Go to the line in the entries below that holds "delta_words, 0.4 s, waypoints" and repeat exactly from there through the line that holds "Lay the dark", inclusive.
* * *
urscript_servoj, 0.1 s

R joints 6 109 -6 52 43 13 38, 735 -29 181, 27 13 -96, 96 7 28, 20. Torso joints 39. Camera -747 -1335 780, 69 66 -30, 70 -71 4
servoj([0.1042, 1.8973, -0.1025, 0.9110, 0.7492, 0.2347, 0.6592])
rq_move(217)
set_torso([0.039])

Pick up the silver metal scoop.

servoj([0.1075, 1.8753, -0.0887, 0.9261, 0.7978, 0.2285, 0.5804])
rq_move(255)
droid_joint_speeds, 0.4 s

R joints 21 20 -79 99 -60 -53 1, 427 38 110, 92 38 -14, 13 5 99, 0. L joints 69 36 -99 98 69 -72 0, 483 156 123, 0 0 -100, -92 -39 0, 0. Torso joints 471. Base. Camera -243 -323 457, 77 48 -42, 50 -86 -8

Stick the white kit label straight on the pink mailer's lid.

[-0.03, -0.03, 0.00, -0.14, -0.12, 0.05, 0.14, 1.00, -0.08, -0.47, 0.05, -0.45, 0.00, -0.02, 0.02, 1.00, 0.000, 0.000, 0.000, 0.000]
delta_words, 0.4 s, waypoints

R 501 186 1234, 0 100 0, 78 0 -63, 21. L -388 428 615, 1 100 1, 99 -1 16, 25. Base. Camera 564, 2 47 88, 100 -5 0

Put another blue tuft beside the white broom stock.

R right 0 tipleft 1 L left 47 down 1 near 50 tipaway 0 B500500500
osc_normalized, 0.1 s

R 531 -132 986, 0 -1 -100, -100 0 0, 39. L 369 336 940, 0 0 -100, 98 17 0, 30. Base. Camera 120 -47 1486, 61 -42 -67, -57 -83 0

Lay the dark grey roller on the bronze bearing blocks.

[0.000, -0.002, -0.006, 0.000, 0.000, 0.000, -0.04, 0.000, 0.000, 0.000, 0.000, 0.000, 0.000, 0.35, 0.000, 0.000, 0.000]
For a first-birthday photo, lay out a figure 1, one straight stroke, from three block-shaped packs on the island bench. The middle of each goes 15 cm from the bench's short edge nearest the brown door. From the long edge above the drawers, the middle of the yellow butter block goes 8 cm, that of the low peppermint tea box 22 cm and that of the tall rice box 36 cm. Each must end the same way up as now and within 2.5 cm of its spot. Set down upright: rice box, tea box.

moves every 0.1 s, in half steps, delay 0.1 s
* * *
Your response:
delta_words, 0.4 s, waypoints

R 501 186 1234, 0 100 0, 78 0 -63, 21. L -388 428 615, 1 100 1, 99 -1 16, 25. Base. Camera 564, 2 47 88, 100 -5 0

Put another blue tuft beside the white broom stock.

R right 0 tipleft 1 L left 47 down 1 near 50 tipaway 0 B500500500
osc_normalized, 0.1 s

R 531 -132 986, 0 -1 -100, -100 0 0, 39. L 369 336 940, 0 0 -100, 98 17 0, 30. Base. Camera 120 -47 1486, 61 -42 -67, -57 -83 0

Lay the dark grey roller on the bronze bearing blocks.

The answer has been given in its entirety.